6

I have two datetime columns in SQL Server 2005 that I need to query without the time portion of the datetime. Currently, my query looks something resembling this (just an example):

WITH Dates AS ( 
        SELECT [Date] = @StartDate
        UNION ALL SELECT [Date] = DATEADD(DAY, 1, [Date])
        FROM Dates WHERE [Date] < @EndDate
) 
SELECT DISTINCT ID
FROM table t
CROSS APPLY DATES d
WHERE d.[Date] BETWEEN CONVERT(DATETIME, CONVERT(VARCHAR, t.StartDate, 103)) AND CONVERT(DATETIME, CONVERT(VARCHAR, t.EndDate, 103))

Now this results in a full Clustered Index Scan (surprise, surprise). I am trying to think of ways of making this faster (the actual query takes 3 mins :O). I have thought of doing the following but haven't tried any yet as I ran out of time earlier:

  1. Use a computed column with just the date part
  2. Index said computed column (Not sure if this is even possible?)
  3. Use an Indexed view (Again, not sure if this is possible, will work?)

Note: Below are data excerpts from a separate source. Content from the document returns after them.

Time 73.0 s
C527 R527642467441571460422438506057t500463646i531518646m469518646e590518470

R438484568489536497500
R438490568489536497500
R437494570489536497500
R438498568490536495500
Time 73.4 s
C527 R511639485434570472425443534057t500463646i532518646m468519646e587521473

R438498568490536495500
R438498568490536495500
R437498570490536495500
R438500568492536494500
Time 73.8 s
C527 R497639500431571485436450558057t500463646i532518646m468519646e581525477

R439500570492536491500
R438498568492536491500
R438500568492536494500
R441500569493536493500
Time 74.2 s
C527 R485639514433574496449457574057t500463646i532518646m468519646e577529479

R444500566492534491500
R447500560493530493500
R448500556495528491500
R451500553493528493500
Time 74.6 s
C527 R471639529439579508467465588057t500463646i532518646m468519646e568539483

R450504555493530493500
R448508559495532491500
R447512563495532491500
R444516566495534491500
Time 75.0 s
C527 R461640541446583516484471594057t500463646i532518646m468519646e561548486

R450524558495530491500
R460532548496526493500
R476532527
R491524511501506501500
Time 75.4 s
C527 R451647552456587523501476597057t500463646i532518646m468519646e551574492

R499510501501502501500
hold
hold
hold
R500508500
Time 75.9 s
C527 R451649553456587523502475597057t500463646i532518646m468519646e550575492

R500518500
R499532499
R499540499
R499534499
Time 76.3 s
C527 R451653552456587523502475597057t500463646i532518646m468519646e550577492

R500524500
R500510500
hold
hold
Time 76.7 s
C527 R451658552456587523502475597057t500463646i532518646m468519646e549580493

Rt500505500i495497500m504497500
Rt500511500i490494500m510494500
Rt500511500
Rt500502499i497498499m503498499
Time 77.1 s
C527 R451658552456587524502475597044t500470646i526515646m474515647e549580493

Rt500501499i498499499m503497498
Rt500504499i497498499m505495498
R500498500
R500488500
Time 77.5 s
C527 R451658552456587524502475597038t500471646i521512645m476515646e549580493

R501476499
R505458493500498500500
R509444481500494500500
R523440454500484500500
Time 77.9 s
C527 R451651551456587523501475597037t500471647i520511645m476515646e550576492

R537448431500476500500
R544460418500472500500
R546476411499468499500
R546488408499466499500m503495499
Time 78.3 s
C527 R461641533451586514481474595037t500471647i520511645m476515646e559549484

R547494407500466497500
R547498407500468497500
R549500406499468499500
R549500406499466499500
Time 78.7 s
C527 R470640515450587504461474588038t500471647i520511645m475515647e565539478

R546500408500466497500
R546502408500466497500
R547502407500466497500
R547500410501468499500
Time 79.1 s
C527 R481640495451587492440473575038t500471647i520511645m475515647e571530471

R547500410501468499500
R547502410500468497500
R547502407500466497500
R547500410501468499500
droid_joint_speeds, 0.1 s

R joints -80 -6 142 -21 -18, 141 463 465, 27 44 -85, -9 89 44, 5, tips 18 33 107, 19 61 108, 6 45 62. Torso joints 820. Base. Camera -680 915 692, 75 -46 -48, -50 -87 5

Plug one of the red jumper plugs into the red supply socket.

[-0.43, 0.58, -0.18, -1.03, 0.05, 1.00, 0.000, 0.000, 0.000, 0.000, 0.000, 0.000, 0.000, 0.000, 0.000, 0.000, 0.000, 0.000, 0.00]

Easiest way would be to update the column and remove all time information, but I cannot do this :(

Any ideas?

Update

Thanks for all of the answers so far. I think the point of the question was missed because I was slightly unclear on what I wanted. My bad. I was only aiming to optimise the date conversion part of the query as the amount of data i'm dealing with is tiny in reality ( < 500,000 after the cross apply with a year long date range). Sorry for the confusion on this.

For those optimising the rest of the query for me, I can see what people are saying by using < > but consider the following:

  1. The parameters that are passed in is a date range (eg. 1st to the end of this month)
  2. The start date in the table can appear before or during the parameters date range (eg. only the end date is in the date range)
  3. The end date in the table can appear during or after the parameters date range (eg. only the start date is in the date range)
  4. Lastly, the start and end date in the table is in the parameters date range.

Personally, given the above, I could never get a < > solution to work. The only way I could get it to work properly and not miss anything is by using a CTE and saying where d.[Date] BETWEEN t.StartDate AND t.EndDate.

I hope this clears things up. Thanks again.

Stuart Blackler
  • 4,540
  • 7
  • 30
  • 43

5 Answers5

5

You can do steps 1 and 2: but use the DATEADD/DATEDIFF technique as per this: How to the get current date without the time part

You will most likely be unable to index the computed column because it won't be deterministic with the varchar method

gbn
  • 70,237
  • 8
  • 167
  • 244
4

You should be able to use computed columns which you can then index. These should be deterministic as you are going off of a static value. It may depend on how you get the value into the computed column as to if it'll work.

mrdenny
  • 27,106
  • 2
  • 44
  • 81
3

I may be wrong but it looks like this has this been overcomplicated/misunderstood or just plain muddled by the CTE in your original question. From the comments you've added to various answers it appears that:

  • You have a table which includes two DateTime typed columns, StartDate and EndDate. These include time values i.e. the time portion isn't fixed to a known value such as '00:00:00'.
  • You want to find the count of records in your table which have StartDate and EndDate values that are within the range defined by the parameters @StartDate and @EndDate

If I've missed the point, you can hopefully at least use the following script for creating some test data :)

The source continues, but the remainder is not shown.